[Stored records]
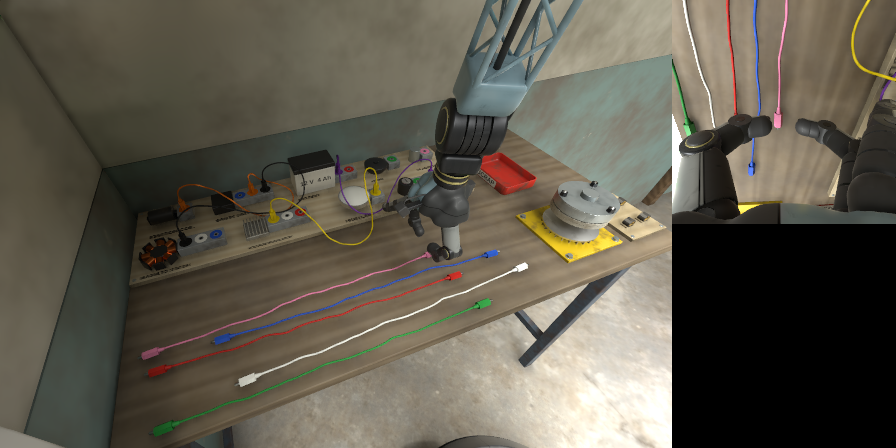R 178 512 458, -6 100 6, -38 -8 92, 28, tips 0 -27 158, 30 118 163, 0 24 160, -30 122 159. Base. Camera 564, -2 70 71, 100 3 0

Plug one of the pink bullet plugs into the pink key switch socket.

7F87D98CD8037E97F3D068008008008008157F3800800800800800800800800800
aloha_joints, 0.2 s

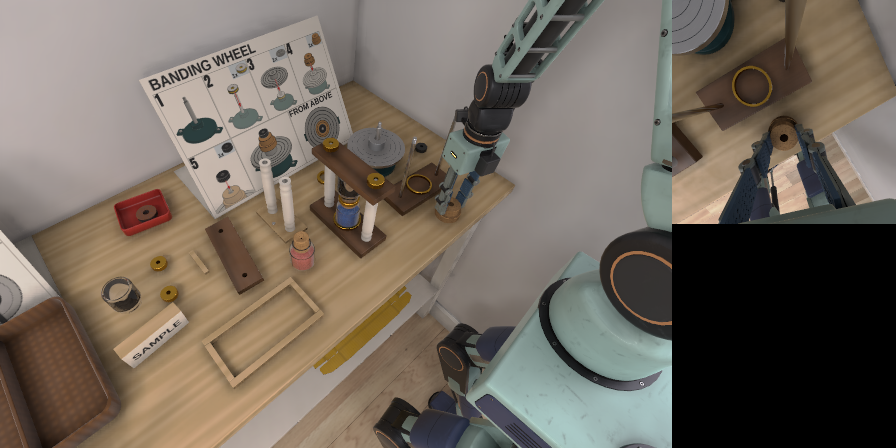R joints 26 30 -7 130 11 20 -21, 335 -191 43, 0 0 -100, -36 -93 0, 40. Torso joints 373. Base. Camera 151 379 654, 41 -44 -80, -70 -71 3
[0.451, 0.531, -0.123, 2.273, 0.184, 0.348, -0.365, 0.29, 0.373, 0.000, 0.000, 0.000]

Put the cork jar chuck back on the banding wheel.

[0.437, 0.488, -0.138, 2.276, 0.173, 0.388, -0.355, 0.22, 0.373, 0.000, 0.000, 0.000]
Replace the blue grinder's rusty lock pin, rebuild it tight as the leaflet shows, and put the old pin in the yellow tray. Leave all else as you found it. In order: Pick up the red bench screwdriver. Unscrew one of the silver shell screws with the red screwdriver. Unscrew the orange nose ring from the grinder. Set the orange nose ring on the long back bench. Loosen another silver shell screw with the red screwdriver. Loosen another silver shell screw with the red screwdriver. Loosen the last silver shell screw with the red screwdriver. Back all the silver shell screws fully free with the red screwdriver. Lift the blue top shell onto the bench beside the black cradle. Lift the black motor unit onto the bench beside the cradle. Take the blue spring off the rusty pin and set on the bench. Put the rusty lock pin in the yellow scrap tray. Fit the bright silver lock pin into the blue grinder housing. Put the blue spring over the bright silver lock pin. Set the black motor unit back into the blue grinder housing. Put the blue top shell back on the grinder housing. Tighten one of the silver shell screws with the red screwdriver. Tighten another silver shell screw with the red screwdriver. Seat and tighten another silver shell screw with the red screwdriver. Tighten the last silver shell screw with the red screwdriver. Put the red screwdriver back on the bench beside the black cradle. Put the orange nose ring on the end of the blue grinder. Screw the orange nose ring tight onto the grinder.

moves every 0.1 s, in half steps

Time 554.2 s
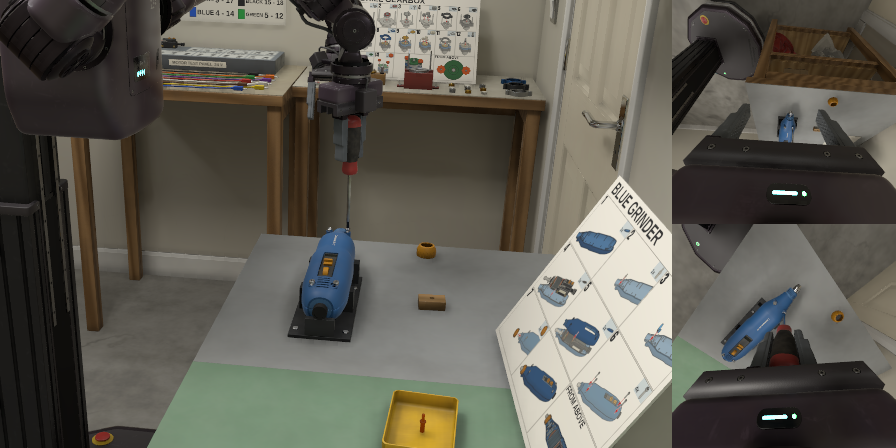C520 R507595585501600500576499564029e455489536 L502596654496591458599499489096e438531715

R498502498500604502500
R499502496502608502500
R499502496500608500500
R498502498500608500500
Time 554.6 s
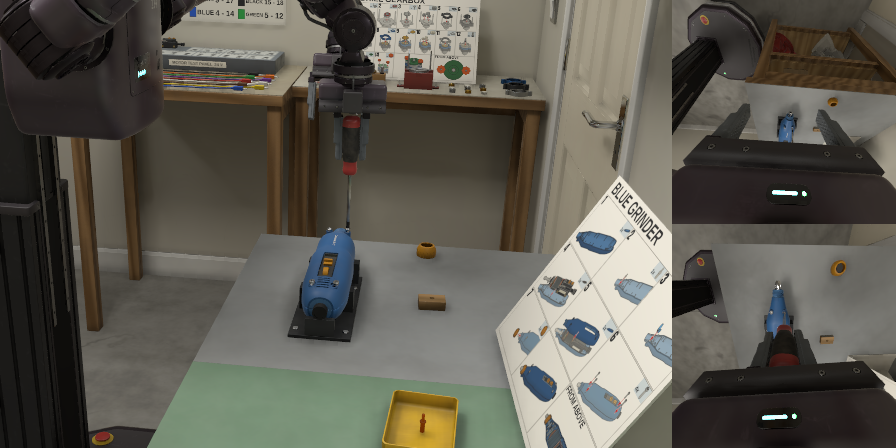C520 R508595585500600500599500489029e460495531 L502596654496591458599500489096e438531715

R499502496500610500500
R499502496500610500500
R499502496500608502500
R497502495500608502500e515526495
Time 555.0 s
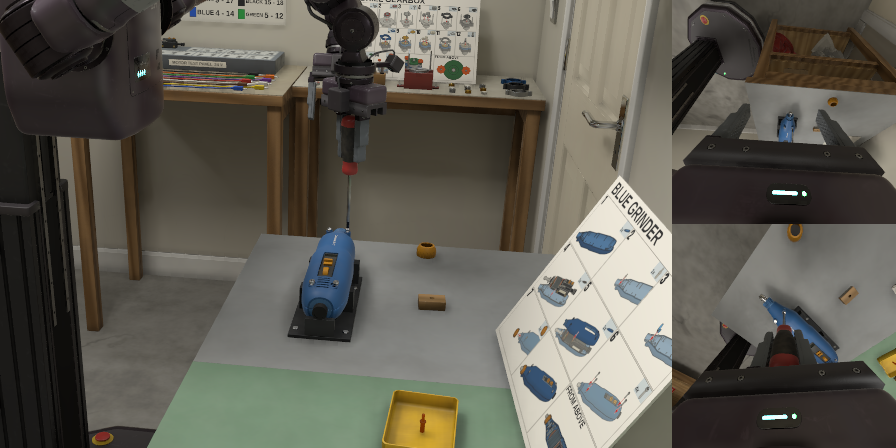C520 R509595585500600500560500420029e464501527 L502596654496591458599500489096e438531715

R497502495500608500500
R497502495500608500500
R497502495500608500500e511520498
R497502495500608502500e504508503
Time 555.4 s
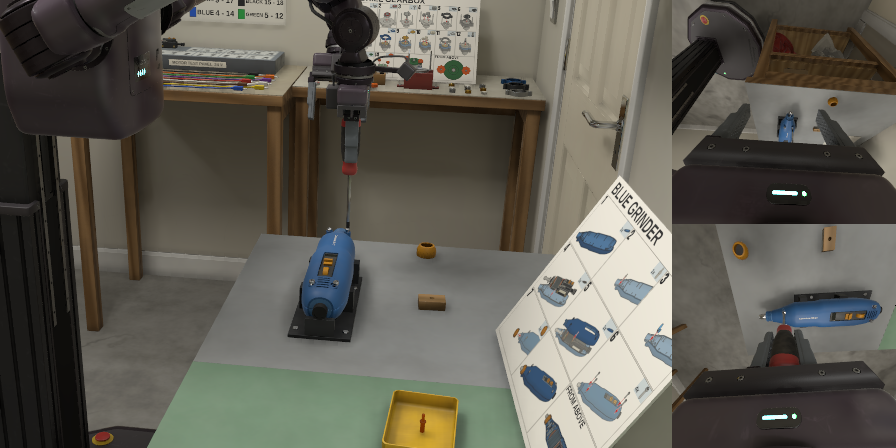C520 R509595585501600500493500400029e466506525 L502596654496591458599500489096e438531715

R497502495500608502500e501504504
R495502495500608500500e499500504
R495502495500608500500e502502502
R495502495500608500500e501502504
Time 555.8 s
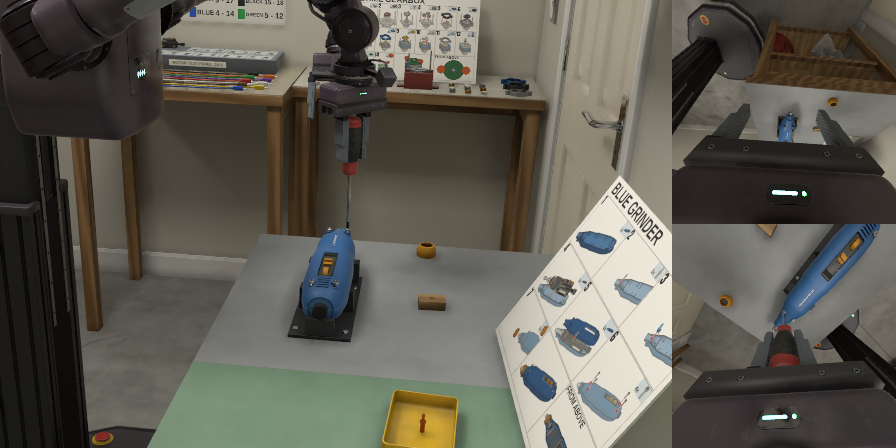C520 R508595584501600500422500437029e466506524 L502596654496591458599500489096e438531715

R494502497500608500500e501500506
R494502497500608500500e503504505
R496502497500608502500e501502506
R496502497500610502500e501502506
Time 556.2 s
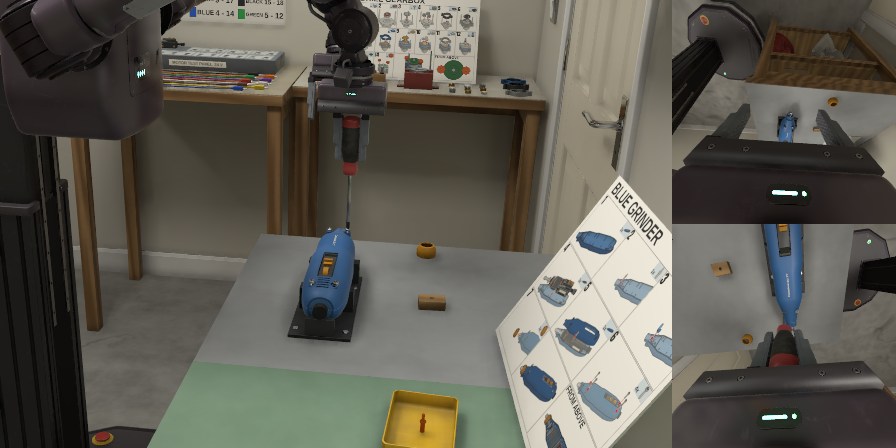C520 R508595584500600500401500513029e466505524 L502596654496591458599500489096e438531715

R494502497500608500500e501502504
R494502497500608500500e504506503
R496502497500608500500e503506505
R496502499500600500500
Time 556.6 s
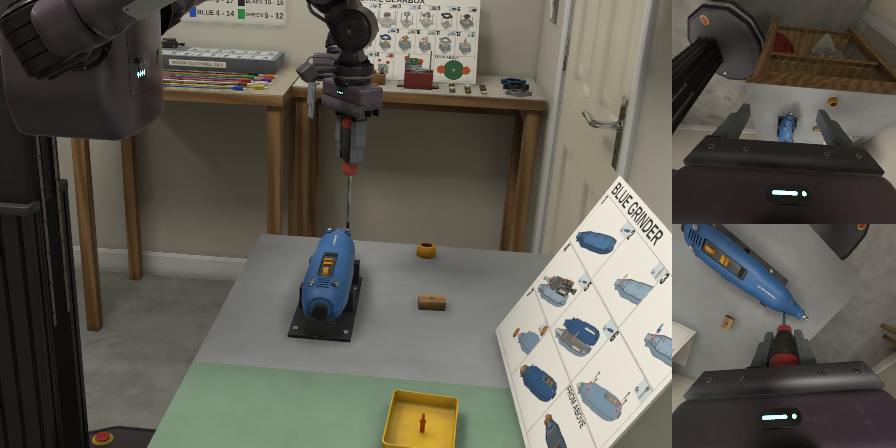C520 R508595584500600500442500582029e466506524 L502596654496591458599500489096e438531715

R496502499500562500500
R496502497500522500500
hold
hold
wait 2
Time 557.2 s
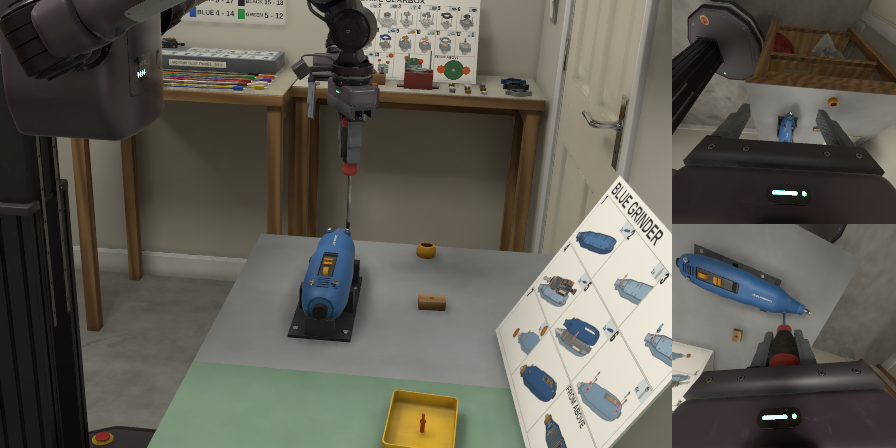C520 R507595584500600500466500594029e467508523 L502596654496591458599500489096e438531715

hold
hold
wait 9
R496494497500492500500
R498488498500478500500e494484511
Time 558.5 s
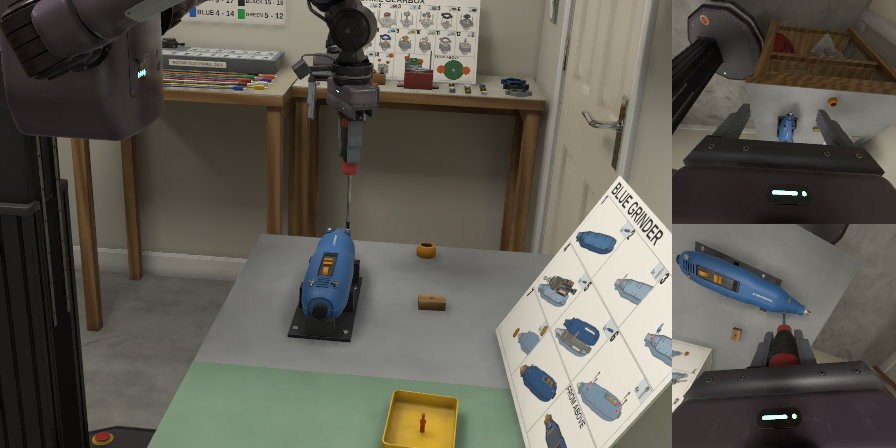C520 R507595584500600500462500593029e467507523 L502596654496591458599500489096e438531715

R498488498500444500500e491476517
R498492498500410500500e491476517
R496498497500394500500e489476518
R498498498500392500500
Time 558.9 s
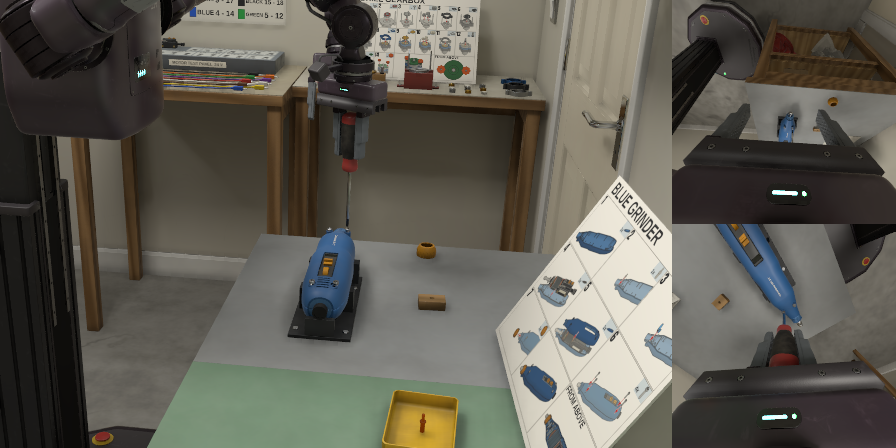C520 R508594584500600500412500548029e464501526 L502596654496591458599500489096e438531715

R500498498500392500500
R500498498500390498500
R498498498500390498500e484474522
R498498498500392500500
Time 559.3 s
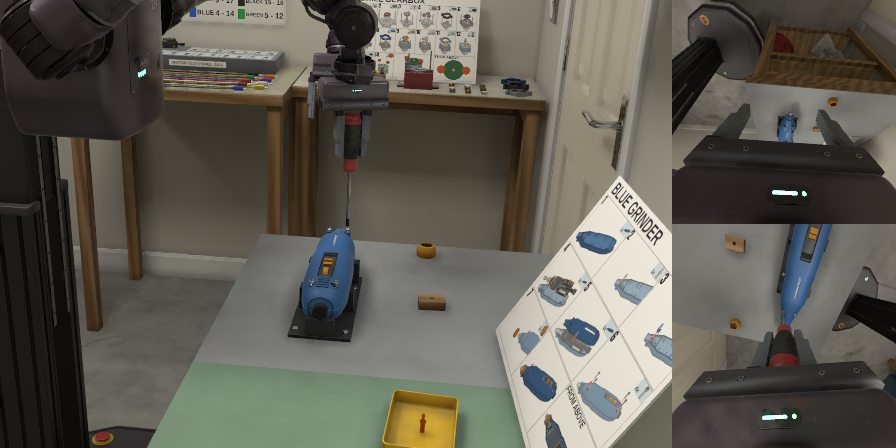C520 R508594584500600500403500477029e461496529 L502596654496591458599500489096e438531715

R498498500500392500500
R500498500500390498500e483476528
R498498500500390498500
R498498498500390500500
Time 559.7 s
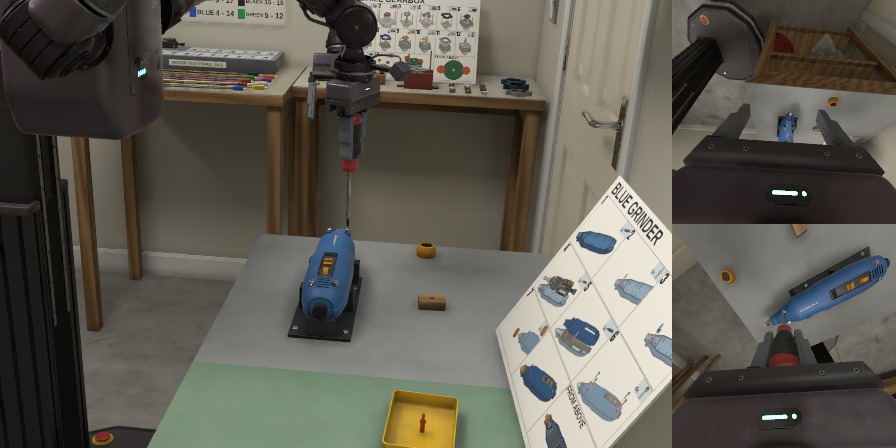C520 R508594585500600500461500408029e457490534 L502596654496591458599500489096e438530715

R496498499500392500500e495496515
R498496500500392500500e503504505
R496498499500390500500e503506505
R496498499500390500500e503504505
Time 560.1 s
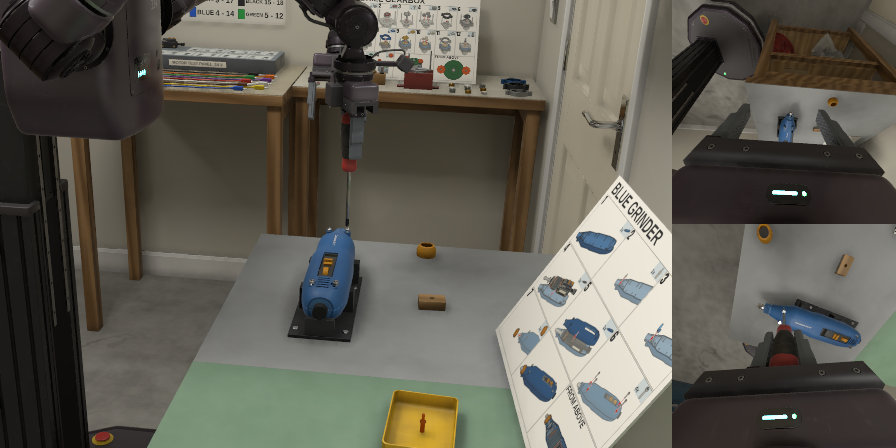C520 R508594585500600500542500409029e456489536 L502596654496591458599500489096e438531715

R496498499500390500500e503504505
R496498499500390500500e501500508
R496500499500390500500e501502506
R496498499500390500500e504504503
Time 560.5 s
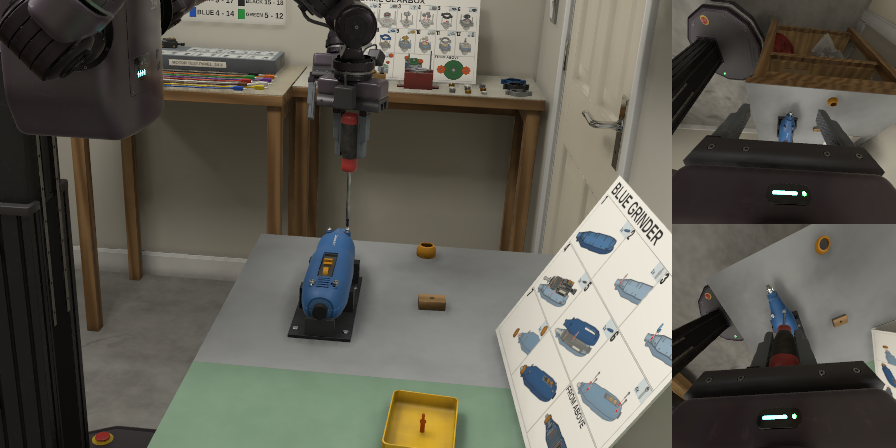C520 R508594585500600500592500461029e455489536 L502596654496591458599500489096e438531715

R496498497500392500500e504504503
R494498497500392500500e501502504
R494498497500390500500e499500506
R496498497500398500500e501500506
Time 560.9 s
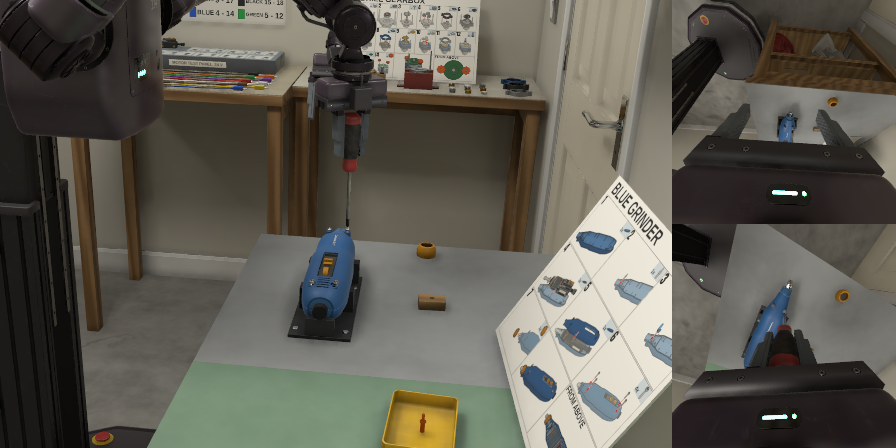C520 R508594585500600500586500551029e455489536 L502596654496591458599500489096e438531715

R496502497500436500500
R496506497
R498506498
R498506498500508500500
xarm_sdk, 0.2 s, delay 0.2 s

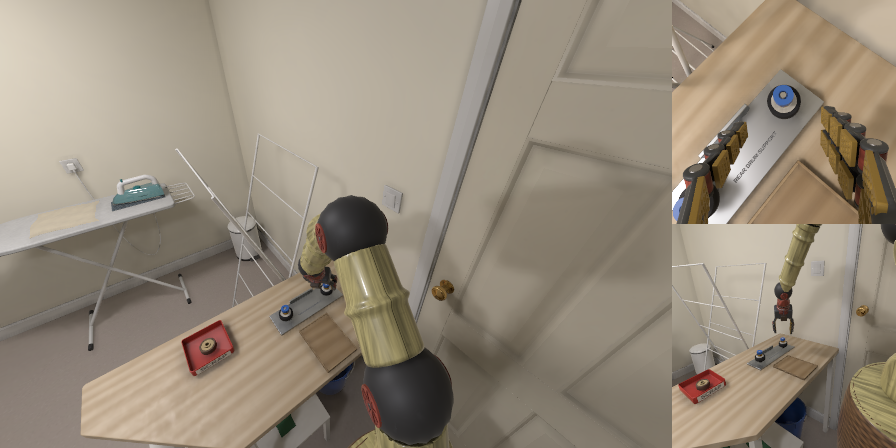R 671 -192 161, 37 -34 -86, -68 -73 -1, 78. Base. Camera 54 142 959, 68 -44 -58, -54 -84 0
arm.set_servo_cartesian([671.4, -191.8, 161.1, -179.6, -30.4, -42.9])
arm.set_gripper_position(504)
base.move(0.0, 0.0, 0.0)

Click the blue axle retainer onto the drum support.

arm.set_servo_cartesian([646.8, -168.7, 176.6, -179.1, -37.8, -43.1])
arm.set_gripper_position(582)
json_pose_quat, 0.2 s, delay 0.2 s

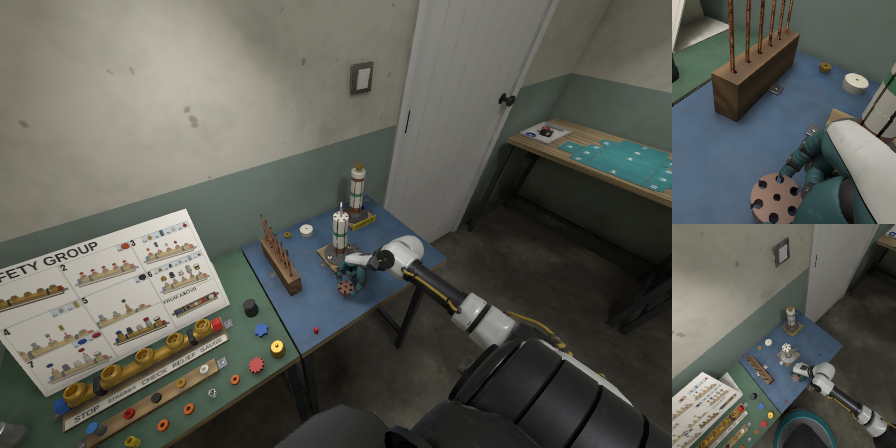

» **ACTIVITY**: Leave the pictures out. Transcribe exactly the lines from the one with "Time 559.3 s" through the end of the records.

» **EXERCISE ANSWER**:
Time 559.3 s
C520 R508594584500600500403500477029e461496529 L502596654496591458599500489096e438531715

R498498500500392500500
R500498500500390498500e483476528
R498498500500390498500
R498498498500390500500
Time 559.7 s
C520 R508594585500600500461500408029e457490534 L502596654496591458599500489096e438530715

R496498499500392500500e495496515
R498496500500392500500e503504505
R496498499500390500500e503506505
R496498499500390500500e503504505
Time 560.1 s
C520 R508594585500600500542500409029e456489536 L502596654496591458599500489096e438531715

R496498499500390500500e503504505
R496498499500390500500e501500508
R496500499500390500500e501502506
R496498499500390500500e504504503
Time 560.5 s
C520 R508594585500600500592500461029e455489536 L502596654496591458599500489096e438531715

R496498497500392500500e504504503
R494498497500392500500e501502504
R494498497500390500500e499500506
R496498497500398500500e501500506
Time 560.9 s
C520 R508594585500600500586500551029e455489536 L502596654496591458599500489096e438531715

R496502497500436500500
R496506497
R498506498
R498506498500508500500
xarm_sdk, 0.2 s, delay 0.2 s

R 671 -192 161, 37 -34 -86, -68 -73 -1, 78. Base. Camera 54 142 959, 68 -44 -58, -54 -84 0
arm.set_servo_cartesian([671.4, -191.8, 161.1, -179.6, -30.4, -42.9])
arm.set_gripper_position(504)
base.move(0.0, 0.0, 0.0)

Click the blue axle retainer onto the drum support.

arm.set_servo_cartesian([646.8, -168.7, 176.6, -179.1, -37.8, -43.1])
arm.set_gripper_position(582)
json_pose_quat, 0.2 s, delay 0.2 s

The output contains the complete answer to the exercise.